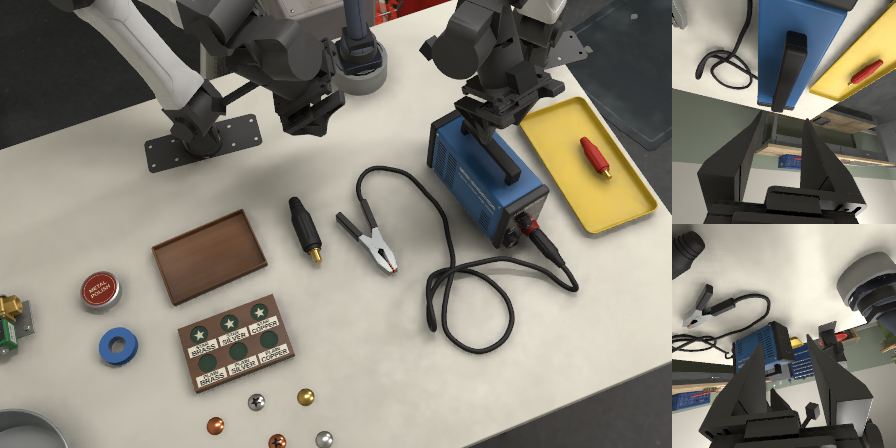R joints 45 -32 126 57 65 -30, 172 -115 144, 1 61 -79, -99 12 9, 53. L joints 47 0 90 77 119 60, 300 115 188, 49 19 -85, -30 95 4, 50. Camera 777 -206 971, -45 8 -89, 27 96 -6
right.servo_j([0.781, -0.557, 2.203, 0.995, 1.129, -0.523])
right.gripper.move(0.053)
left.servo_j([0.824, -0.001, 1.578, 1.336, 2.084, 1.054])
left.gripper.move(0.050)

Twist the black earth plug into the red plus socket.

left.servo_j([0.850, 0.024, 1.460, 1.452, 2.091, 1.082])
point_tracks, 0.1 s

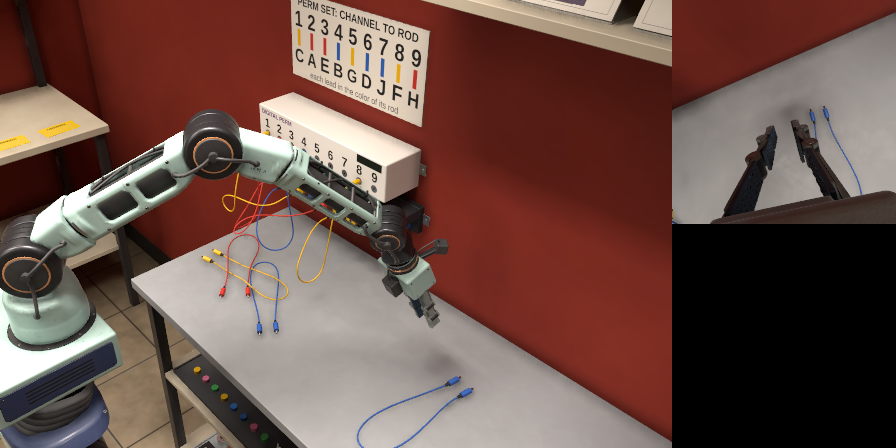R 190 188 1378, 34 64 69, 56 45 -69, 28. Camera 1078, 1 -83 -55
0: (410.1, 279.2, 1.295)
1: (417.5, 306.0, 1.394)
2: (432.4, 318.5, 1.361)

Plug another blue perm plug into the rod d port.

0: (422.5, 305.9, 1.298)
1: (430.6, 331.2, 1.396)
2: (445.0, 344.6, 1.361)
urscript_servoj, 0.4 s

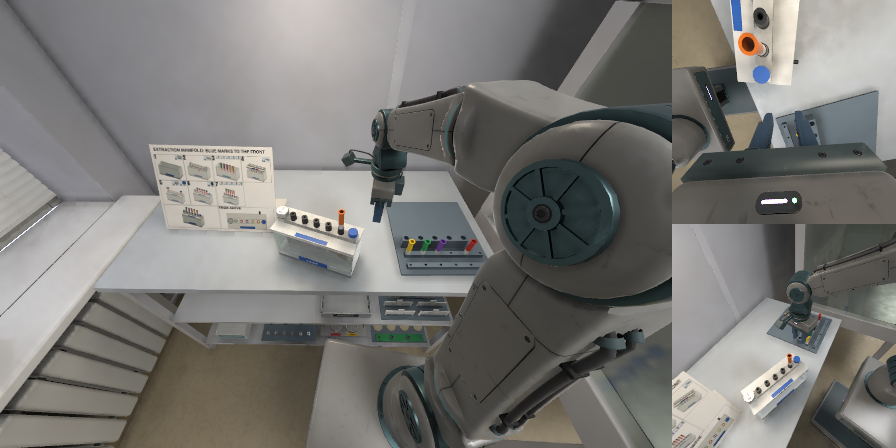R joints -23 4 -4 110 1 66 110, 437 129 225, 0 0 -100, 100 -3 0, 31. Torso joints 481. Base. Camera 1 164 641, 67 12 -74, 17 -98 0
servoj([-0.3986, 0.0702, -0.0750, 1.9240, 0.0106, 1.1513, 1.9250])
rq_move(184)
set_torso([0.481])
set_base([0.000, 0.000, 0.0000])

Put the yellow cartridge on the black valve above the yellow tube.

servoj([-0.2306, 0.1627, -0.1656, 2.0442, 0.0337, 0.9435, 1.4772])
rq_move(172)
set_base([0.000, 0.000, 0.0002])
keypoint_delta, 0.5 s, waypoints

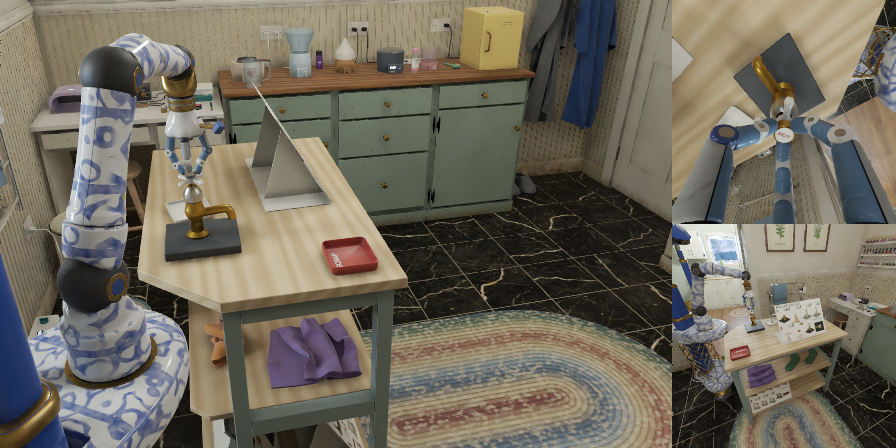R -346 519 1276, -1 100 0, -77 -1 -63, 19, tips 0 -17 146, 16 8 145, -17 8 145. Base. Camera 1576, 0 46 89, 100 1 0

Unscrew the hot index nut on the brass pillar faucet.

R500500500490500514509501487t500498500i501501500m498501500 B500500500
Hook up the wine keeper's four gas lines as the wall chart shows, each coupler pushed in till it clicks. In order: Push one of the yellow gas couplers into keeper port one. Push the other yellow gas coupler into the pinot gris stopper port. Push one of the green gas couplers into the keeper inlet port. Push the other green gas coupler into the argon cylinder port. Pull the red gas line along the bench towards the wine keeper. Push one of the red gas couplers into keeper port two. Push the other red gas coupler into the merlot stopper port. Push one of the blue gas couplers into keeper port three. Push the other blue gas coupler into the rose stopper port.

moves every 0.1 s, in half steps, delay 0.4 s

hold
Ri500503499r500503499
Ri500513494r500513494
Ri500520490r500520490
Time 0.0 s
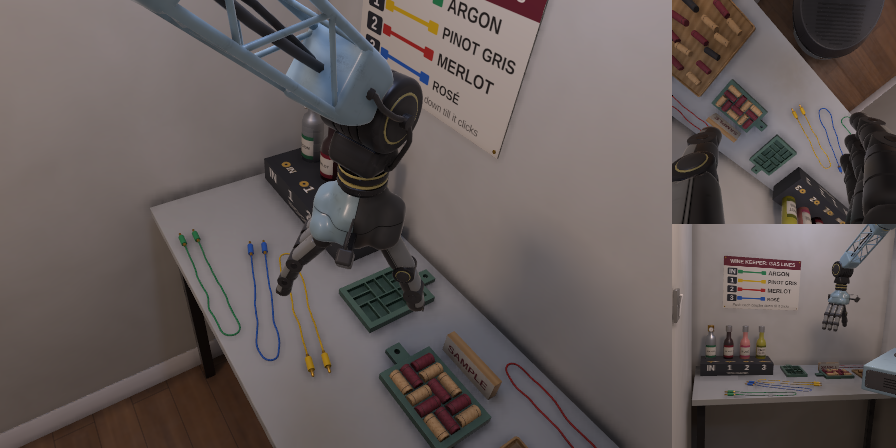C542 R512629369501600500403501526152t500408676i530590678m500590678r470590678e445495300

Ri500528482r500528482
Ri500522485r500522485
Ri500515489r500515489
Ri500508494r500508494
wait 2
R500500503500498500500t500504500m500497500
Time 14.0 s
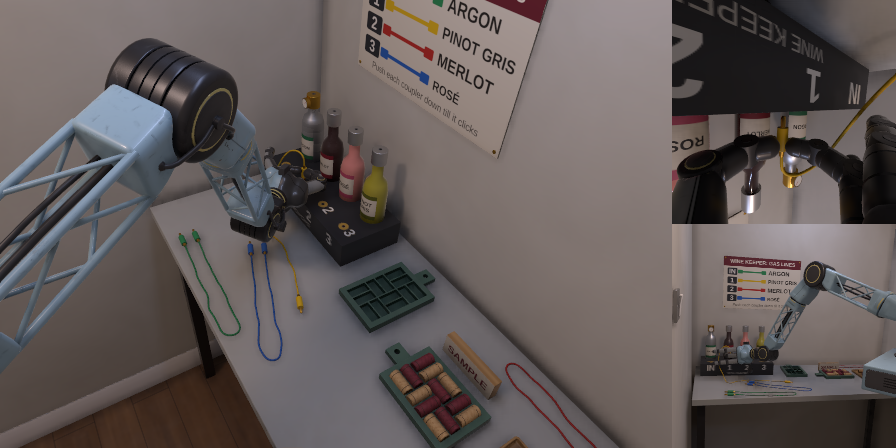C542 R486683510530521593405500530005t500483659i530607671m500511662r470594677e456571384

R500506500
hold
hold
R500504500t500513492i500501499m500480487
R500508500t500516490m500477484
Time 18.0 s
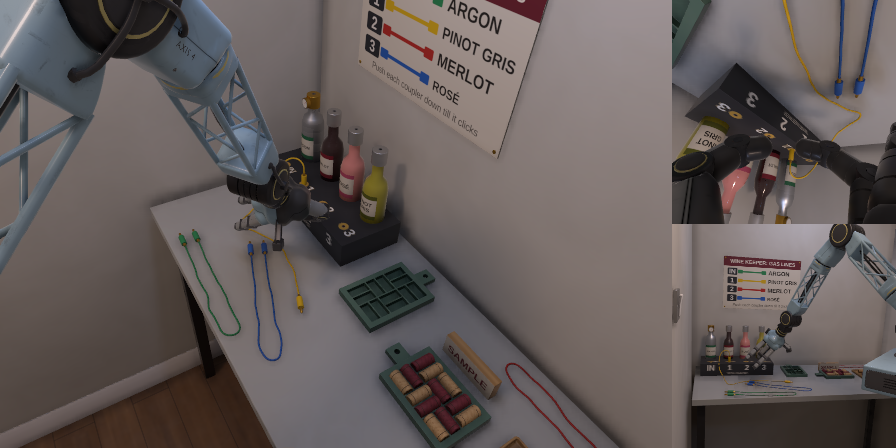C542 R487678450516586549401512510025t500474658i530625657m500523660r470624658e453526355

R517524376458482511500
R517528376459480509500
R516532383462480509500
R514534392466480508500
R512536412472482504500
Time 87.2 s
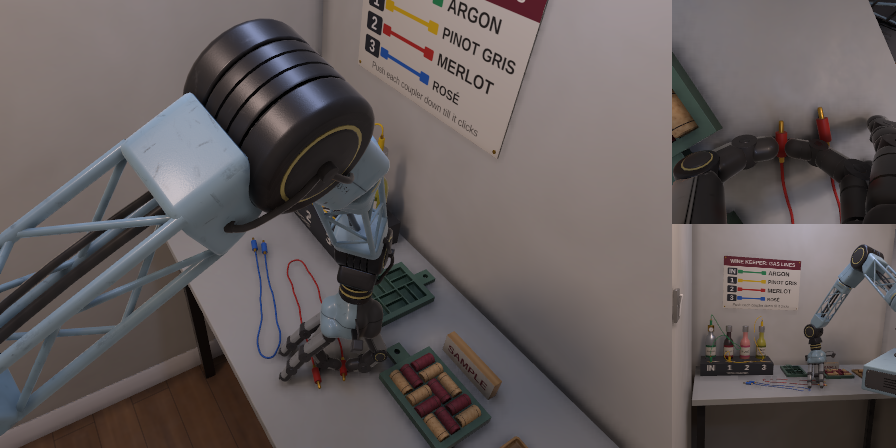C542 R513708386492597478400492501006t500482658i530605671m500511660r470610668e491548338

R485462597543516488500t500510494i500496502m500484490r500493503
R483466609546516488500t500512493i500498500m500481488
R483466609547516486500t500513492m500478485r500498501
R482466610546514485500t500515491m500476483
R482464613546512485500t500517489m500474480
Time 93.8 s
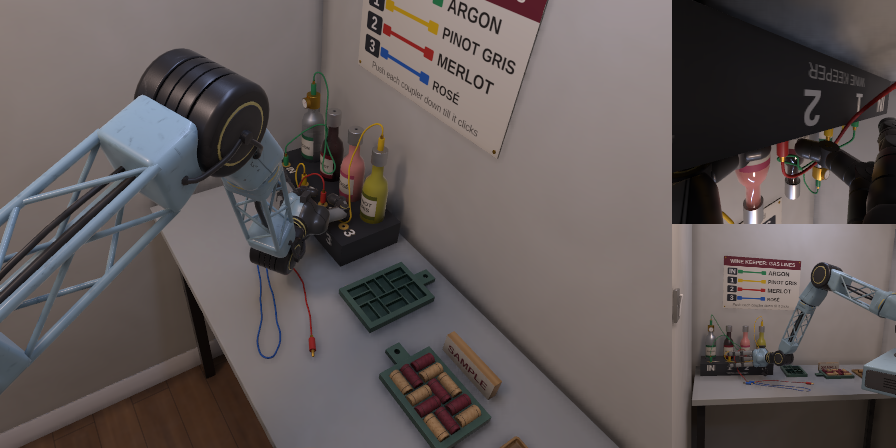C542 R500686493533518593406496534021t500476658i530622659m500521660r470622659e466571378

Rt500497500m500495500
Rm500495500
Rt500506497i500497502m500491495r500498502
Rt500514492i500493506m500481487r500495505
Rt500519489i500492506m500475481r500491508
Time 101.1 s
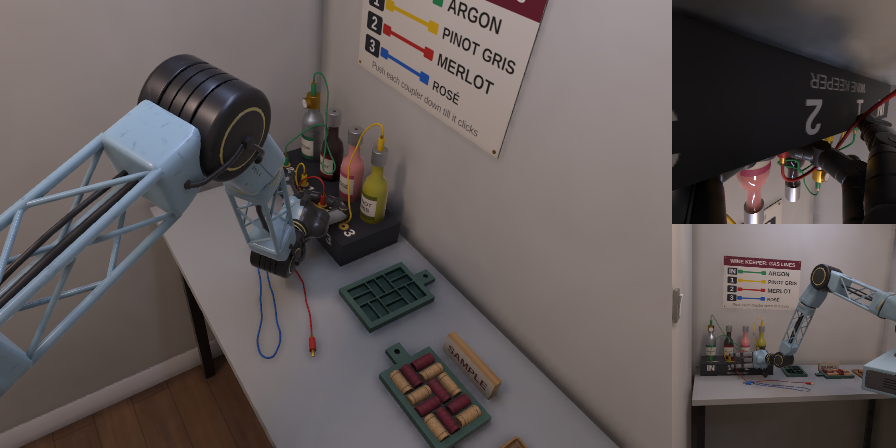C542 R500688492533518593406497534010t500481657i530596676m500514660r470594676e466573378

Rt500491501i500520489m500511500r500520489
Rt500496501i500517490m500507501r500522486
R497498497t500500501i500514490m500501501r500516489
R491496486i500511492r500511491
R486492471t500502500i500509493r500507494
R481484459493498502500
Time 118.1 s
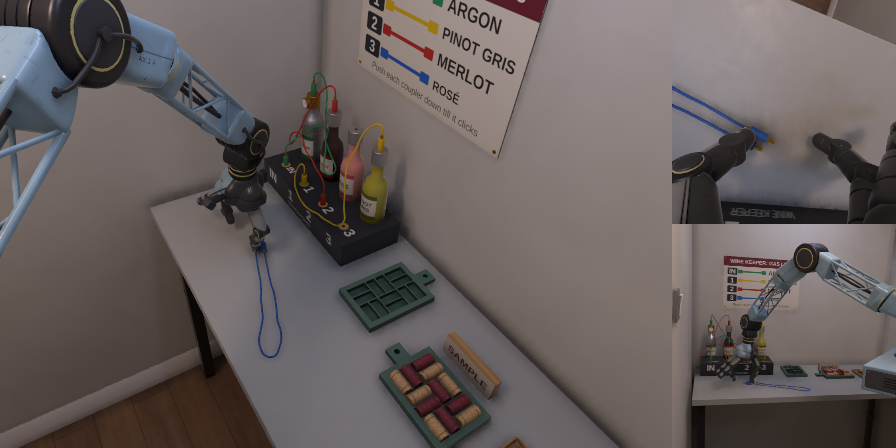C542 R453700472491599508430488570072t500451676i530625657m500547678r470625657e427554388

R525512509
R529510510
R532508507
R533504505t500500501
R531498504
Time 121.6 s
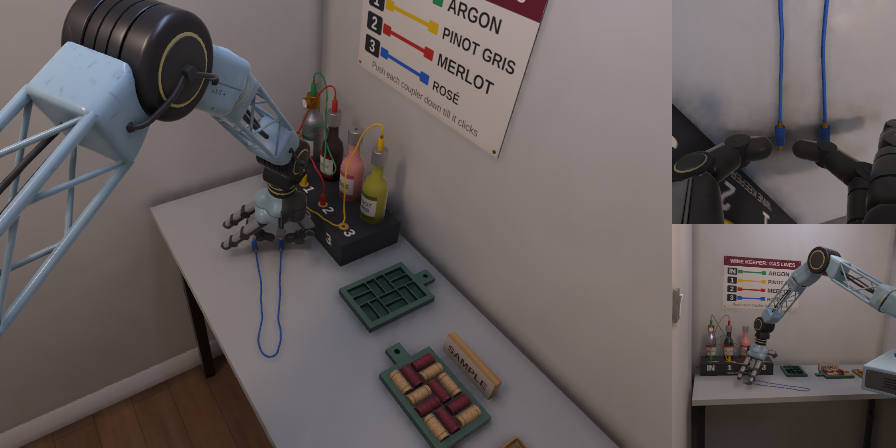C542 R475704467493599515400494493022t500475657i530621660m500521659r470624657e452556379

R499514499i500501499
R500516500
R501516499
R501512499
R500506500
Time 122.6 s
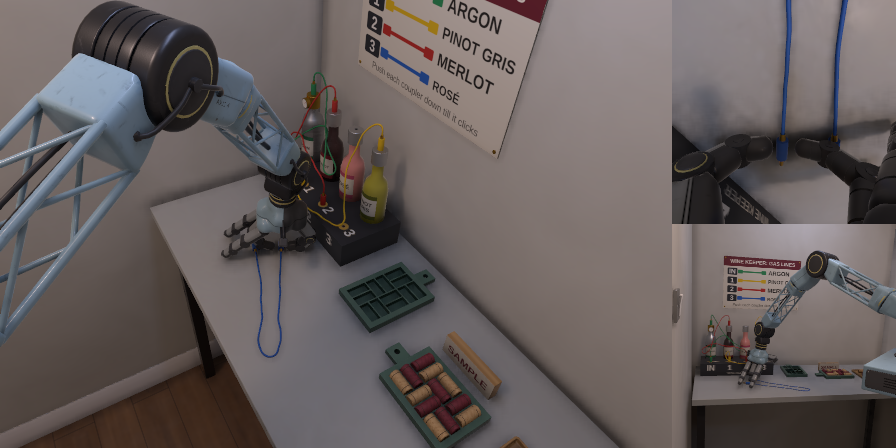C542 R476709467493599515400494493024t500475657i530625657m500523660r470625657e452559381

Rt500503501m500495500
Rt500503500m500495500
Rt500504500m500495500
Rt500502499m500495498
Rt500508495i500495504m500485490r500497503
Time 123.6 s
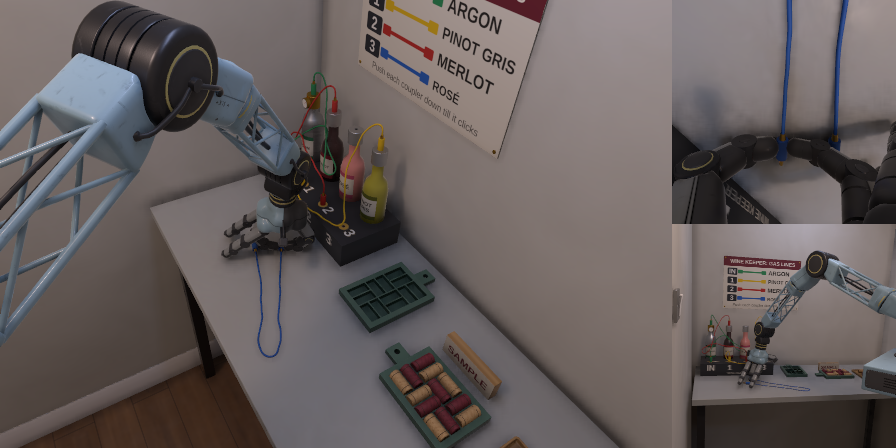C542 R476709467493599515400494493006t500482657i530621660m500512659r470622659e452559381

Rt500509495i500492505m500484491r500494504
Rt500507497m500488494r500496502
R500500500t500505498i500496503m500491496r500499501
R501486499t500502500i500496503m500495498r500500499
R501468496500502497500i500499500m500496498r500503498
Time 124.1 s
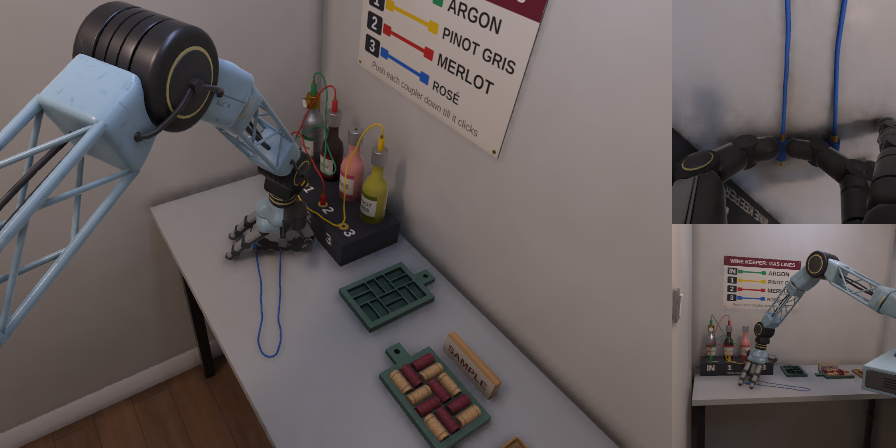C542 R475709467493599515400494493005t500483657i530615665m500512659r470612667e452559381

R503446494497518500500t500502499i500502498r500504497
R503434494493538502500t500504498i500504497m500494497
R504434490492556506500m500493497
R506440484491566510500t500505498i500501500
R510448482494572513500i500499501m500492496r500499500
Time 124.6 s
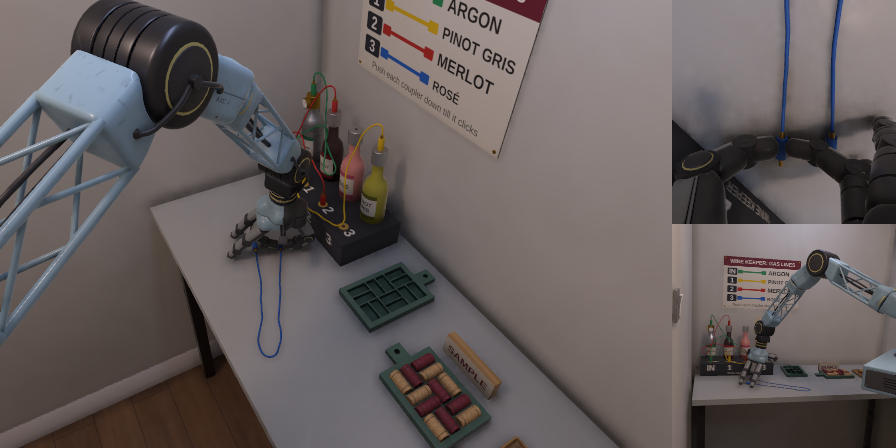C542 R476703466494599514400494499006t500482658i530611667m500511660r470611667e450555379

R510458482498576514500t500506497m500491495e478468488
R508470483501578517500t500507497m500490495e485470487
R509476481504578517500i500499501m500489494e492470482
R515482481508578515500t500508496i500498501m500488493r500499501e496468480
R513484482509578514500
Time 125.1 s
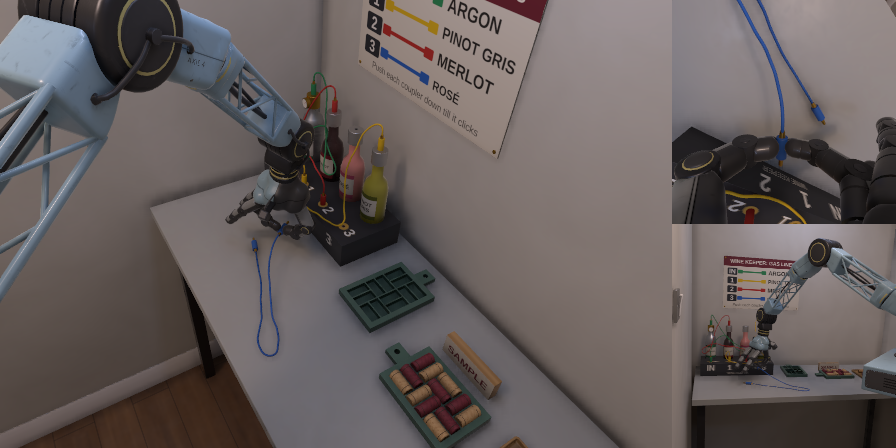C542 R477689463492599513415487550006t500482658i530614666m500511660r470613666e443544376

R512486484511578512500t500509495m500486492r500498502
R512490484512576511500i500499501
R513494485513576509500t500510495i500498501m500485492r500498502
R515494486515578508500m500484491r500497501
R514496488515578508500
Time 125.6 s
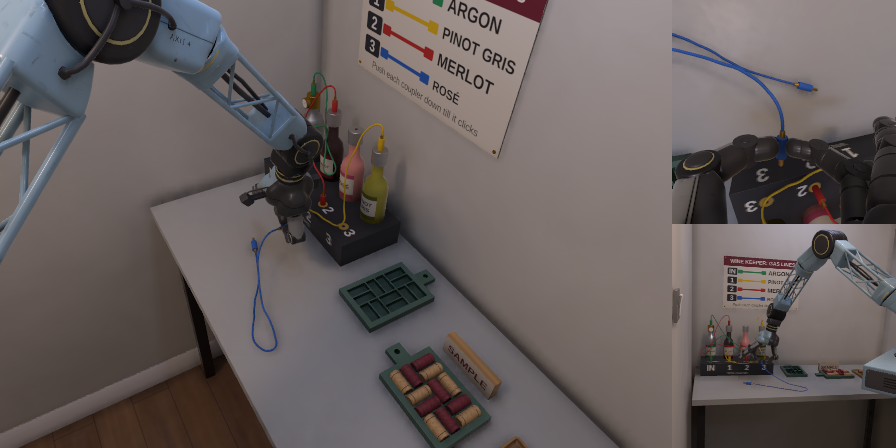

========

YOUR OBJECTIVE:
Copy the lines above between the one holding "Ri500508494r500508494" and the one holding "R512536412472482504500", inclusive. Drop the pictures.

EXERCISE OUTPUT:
Ri500508494r500508494
wait 2
R500500503500498500500t500504500m500497500
Time 14.0 s
C542 R486683510530521593405500530005t500483659i530607671m500511662r470594677e456571384

R500506500
hold
hold
R500504500t500513492i500501499m500480487
R500508500t500516490m500477484
Time 18.0 s
C542 R487678450516586549401512510025t500474658i530625657m500523660r470624658e453526355

R517524376458482511500
R517528376459480509500
R516532383462480509500
R514534392466480508500
R512536412472482504500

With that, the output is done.